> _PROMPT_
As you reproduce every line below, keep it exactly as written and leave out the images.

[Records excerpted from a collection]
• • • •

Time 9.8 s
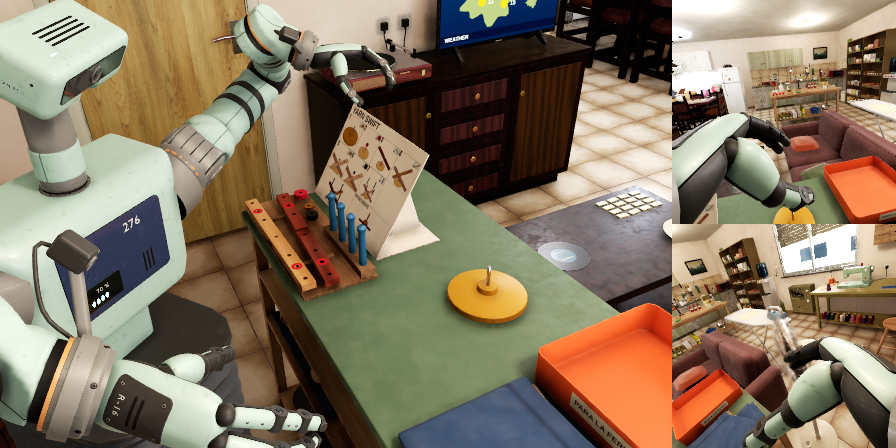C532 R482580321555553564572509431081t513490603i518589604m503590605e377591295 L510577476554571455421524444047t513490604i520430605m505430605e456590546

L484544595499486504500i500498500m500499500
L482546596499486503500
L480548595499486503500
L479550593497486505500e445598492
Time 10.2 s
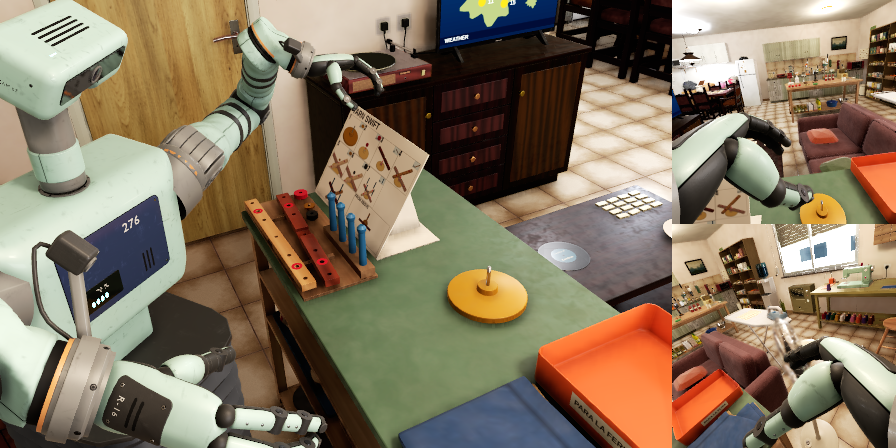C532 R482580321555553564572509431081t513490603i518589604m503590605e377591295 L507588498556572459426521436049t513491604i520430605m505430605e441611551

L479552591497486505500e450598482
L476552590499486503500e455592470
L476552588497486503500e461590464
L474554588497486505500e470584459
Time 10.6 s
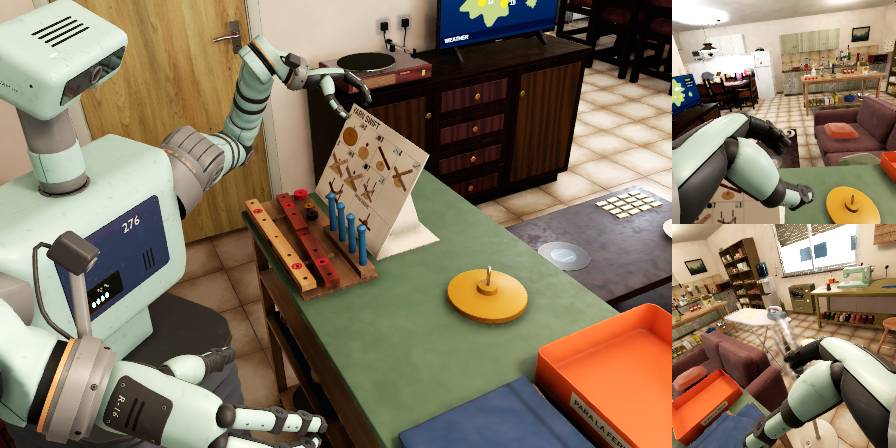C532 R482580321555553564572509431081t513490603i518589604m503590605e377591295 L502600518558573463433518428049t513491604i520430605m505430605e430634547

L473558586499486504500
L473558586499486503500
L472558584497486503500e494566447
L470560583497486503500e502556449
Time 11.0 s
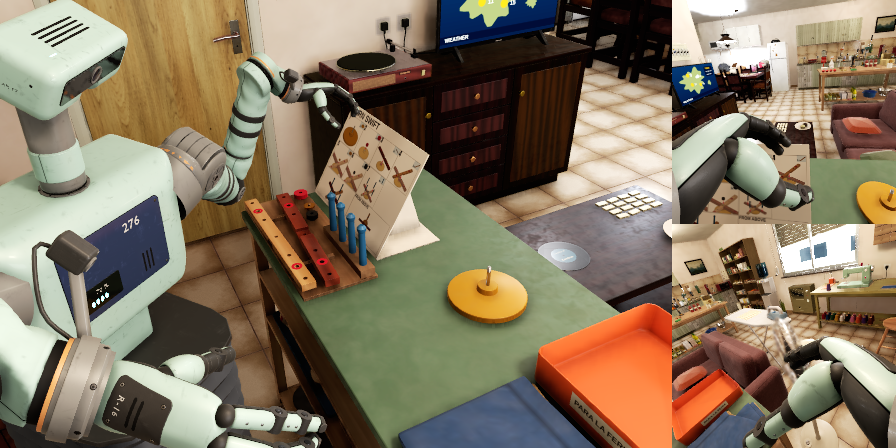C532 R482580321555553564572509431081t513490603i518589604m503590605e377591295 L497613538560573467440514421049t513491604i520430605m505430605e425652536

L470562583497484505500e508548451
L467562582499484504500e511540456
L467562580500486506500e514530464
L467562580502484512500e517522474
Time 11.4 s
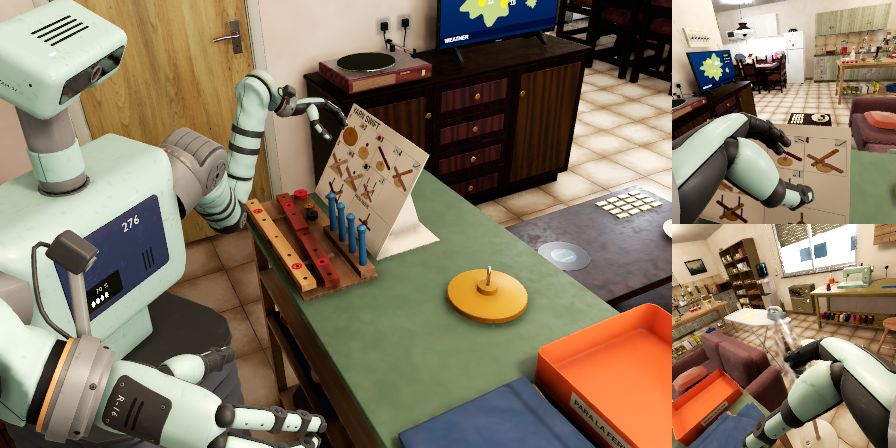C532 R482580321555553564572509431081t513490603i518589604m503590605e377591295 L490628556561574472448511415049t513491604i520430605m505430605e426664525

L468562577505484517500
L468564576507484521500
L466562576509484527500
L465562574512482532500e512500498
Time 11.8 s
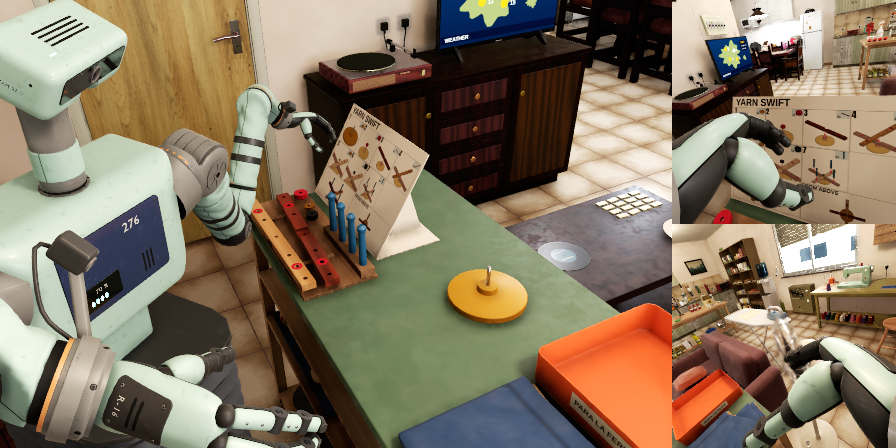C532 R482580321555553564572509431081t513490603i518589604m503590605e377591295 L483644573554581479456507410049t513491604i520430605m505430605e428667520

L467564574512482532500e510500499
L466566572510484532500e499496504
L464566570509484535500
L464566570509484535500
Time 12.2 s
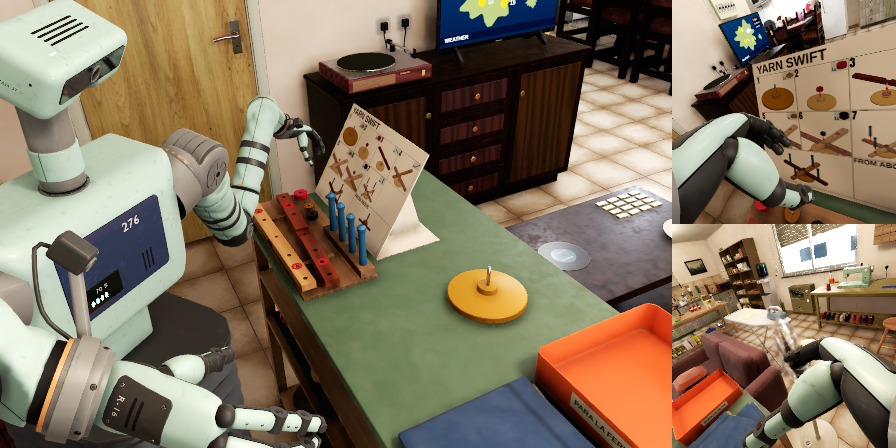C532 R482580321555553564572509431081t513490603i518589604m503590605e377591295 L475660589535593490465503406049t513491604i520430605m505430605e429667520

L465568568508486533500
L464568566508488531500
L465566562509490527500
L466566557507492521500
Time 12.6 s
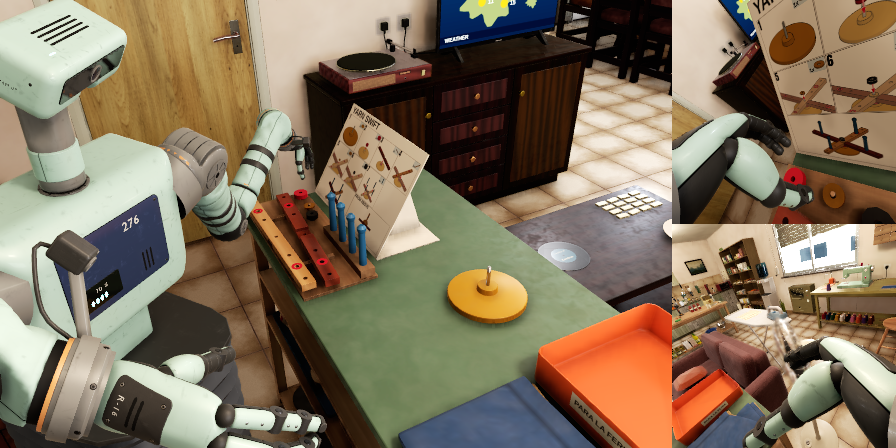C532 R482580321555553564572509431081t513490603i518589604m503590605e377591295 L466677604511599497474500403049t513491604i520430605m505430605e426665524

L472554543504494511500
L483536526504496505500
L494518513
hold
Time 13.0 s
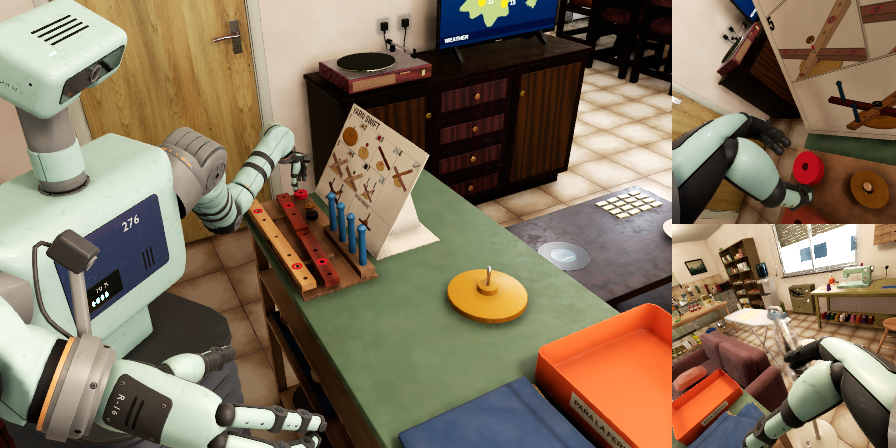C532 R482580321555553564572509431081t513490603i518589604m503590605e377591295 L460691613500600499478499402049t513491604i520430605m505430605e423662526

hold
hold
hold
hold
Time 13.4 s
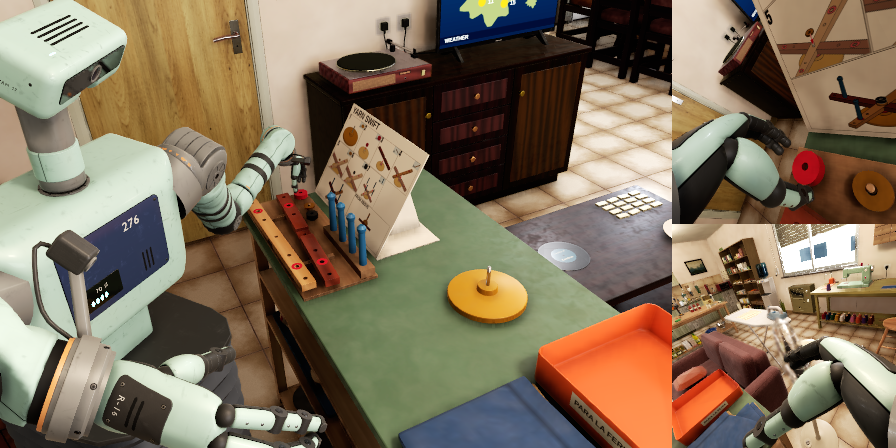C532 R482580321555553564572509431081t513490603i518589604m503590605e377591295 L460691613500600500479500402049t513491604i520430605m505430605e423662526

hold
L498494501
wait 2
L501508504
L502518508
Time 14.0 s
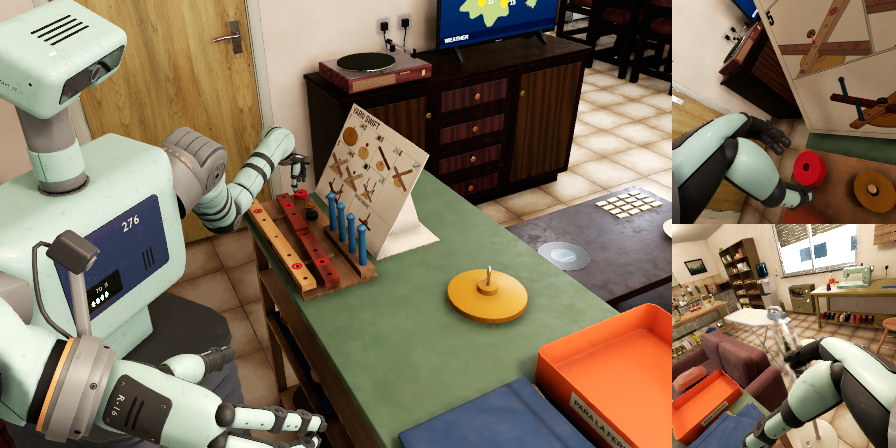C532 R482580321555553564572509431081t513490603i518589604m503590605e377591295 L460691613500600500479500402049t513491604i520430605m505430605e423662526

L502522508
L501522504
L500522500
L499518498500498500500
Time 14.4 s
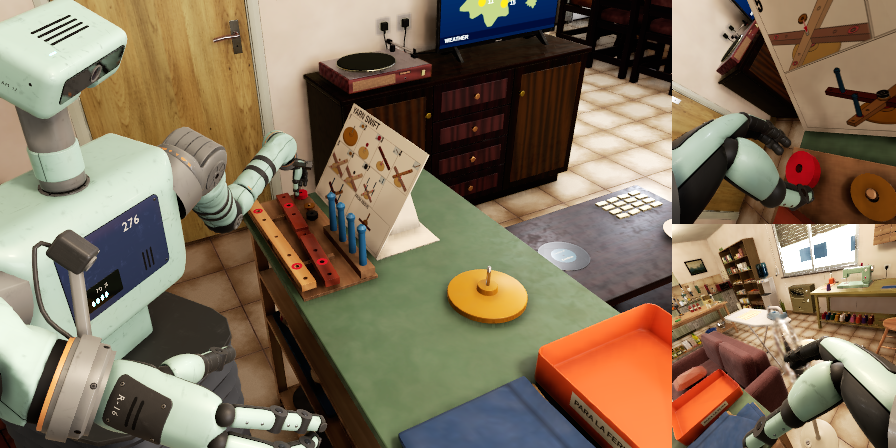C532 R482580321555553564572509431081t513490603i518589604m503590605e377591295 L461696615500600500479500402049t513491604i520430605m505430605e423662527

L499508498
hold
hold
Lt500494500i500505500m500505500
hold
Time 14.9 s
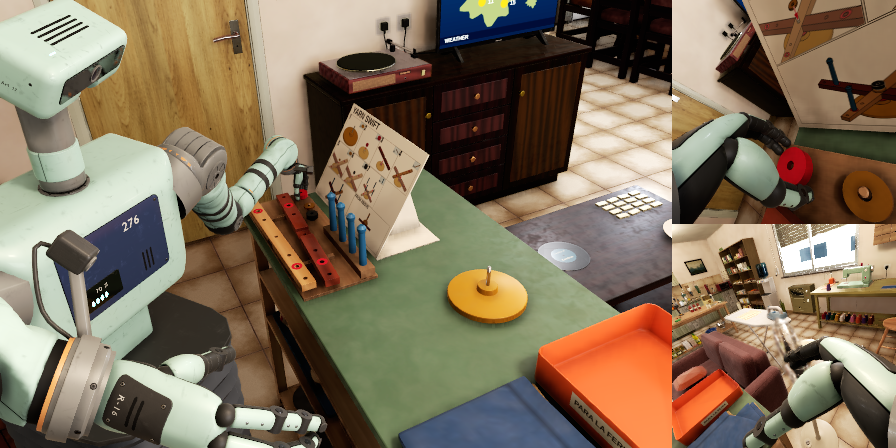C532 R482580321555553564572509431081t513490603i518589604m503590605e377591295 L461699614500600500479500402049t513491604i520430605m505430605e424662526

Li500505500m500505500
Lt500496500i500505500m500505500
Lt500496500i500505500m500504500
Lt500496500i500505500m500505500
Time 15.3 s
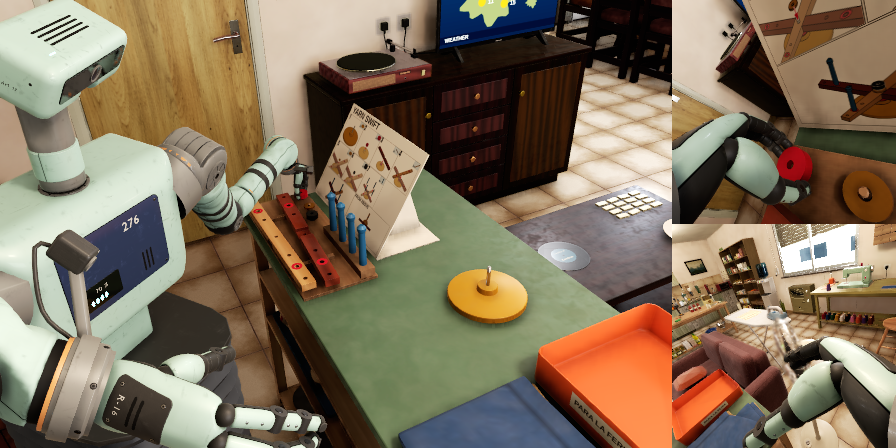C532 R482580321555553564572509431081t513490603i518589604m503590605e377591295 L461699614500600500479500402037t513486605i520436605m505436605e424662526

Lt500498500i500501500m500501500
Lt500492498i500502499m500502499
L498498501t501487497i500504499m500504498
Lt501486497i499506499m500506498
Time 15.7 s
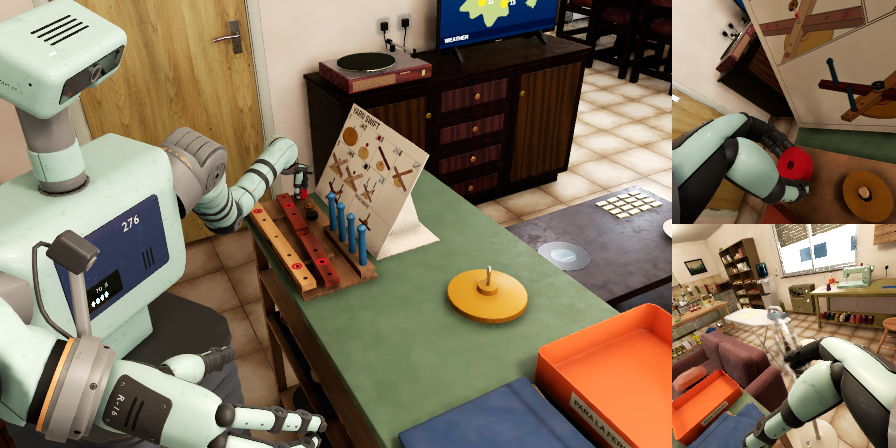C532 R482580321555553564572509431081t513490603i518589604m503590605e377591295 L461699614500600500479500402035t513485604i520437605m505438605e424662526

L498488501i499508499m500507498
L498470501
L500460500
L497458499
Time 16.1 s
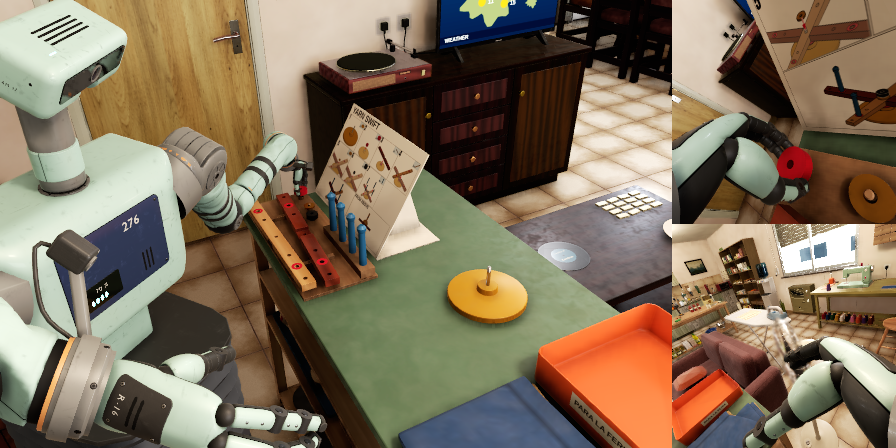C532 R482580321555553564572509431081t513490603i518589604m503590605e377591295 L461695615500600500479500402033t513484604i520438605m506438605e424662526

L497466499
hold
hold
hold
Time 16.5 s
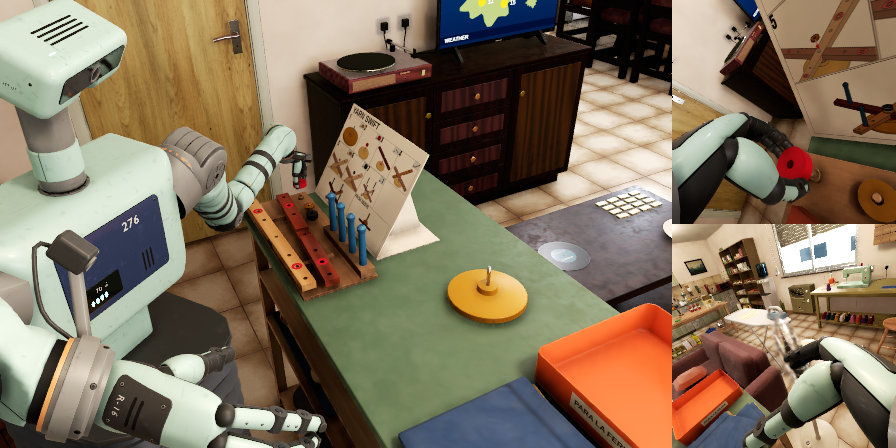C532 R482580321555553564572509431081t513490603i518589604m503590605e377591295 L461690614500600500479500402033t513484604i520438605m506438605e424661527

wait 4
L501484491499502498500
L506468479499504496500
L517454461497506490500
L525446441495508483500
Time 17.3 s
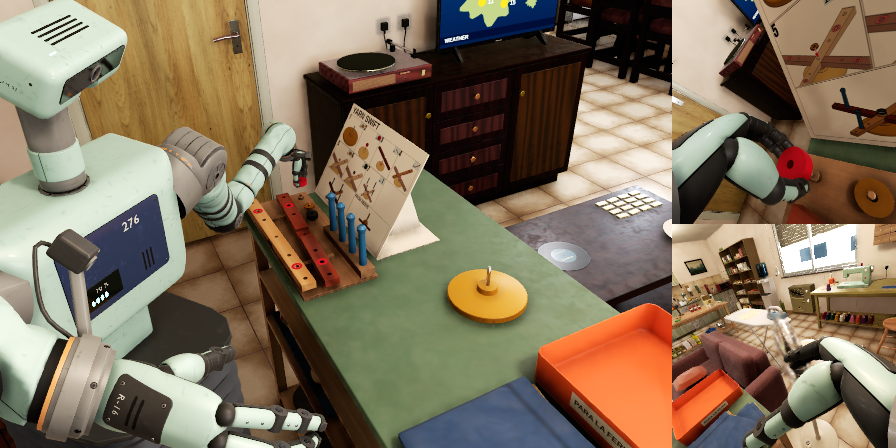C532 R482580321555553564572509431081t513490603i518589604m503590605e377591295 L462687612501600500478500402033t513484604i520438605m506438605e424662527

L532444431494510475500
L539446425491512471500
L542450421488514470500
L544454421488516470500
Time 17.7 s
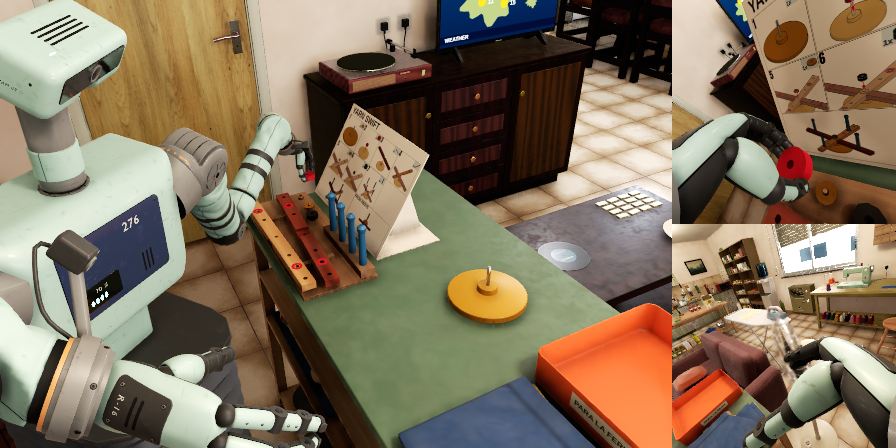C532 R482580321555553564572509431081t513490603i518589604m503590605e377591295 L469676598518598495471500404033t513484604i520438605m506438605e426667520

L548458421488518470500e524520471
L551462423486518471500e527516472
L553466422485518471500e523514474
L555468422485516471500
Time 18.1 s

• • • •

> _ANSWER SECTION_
Time 9.8 s
C532 R482580321555553564572509431081t513490603i518589604m503590605e377591295 L510577476554571455421524444047t513490604i520430605m505430605e456590546

L484544595499486504500i500498500m500499500
L482546596499486503500
L480548595499486503500
L479550593497486505500e445598492
Time 10.2 s
C532 R482580321555553564572509431081t513490603i518589604m503590605e377591295 L507588498556572459426521436049t513491604i520430605m505430605e441611551

L479552591497486505500e450598482
L476552590499486503500e455592470
L476552588497486503500e461590464
L474554588497486505500e470584459
Time 10.6 s
C532 R482580321555553564572509431081t513490603i518589604m503590605e377591295 L502600518558573463433518428049t513491604i520430605m505430605e430634547

L473558586499486504500
L473558586499486503500
L472558584497486503500e494566447
L470560583497486503500e502556449
Time 11.0 s
C532 R482580321555553564572509431081t513490603i518589604m503590605e377591295 L497613538560573467440514421049t513491604i520430605m505430605e425652536

L470562583497484505500e508548451
L467562582499484504500e511540456
L467562580500486506500e514530464
L467562580502484512500e517522474
Time 11.4 s
C532 R482580321555553564572509431081t513490603i518589604m503590605e377591295 L490628556561574472448511415049t513491604i520430605m505430605e426664525

L468562577505484517500
L468564576507484521500
L466562576509484527500
L465562574512482532500e512500498
Time 11.8 s
C532 R482580321555553564572509431081t513490603i518589604m503590605e377591295 L483644573554581479456507410049t513491604i520430605m505430605e428667520

L467564574512482532500e510500499
L466566572510484532500e499496504
L464566570509484535500
L464566570509484535500
Time 12.2 s
C532 R482580321555553564572509431081t513490603i518589604m503590605e377591295 L475660589535593490465503406049t513491604i520430605m505430605e429667520

L465568568508486533500
L464568566508488531500
L465566562509490527500
L466566557507492521500
Time 12.6 s
C532 R482580321555553564572509431081t513490603i518589604m503590605e377591295 L466677604511599497474500403049t513491604i520430605m505430605e426665524

L472554543504494511500
L483536526504496505500
L494518513
hold
Time 13.0 s
C532 R482580321555553564572509431081t513490603i518589604m503590605e377591295 L460691613500600499478499402049t513491604i520430605m505430605e423662526

hold
hold
hold
hold
Time 13.4 s
C532 R482580321555553564572509431081t513490603i518589604m503590605e377591295 L460691613500600500479500402049t513491604i520430605m505430605e423662526

hold
L498494501
wait 2
L501508504
L502518508
Time 14.0 s
C532 R482580321555553564572509431081t513490603i518589604m503590605e377591295 L460691613500600500479500402049t513491604i520430605m505430605e423662526

L502522508
L501522504
L500522500
L499518498500498500500
Time 14.4 s
C532 R482580321555553564572509431081t513490603i518589604m503590605e377591295 L461696615500600500479500402049t513491604i520430605m505430605e423662527

L499508498
hold
hold
Lt500494500i500505500m500505500
hold
Time 14.9 s
C532 R482580321555553564572509431081t513490603i518589604m503590605e377591295 L461699614500600500479500402049t513491604i520430605m505430605e424662526

Li500505500m500505500
Lt500496500i500505500m500505500
Lt500496500i500505500m500504500
Lt500496500i500505500m500505500
Time 15.3 s
C532 R482580321555553564572509431081t513490603i518589604m503590605e377591295 L461699614500600500479500402037t513486605i520436605m505436605e424662526

Lt500498500i500501500m500501500
Lt500492498i500502499m500502499
L498498501t501487497i500504499m500504498
Lt501486497i499506499m500506498
Time 15.7 s
C532 R482580321555553564572509431081t513490603i518589604m503590605e377591295 L461699614500600500479500402035t513485604i520437605m505438605e424662526

L498488501i499508499m500507498
L498470501
L500460500
L497458499
Time 16.1 s
C532 R482580321555553564572509431081t513490603i518589604m503590605e377591295 L461695615500600500479500402033t513484604i520438605m506438605e424662526

L497466499
hold
hold
hold
Time 16.5 s
C532 R482580321555553564572509431081t513490603i518589604m503590605e377591295 L461690614500600500479500402033t513484604i520438605m506438605e424661527

wait 4
L501484491499502498500
L506468479499504496500
L517454461497506490500
L525446441495508483500
Time 17.3 s
C532 R482580321555553564572509431081t513490603i518589604m503590605e377591295 L462687612501600500478500402033t513484604i520438605m506438605e424662527

L532444431494510475500
L539446425491512471500
L542450421488514470500
L544454421488516470500
Time 17.7 s
C532 R482580321555553564572509431081t513490603i518589604m503590605e377591295 L469676598518598495471500404033t513484604i520438605m506438605e426667520

L548458421488518470500e524520471
L551462423486518471500e527516472
L553466422485518471500e523514474
L555468422485516471500
Time 18.1 s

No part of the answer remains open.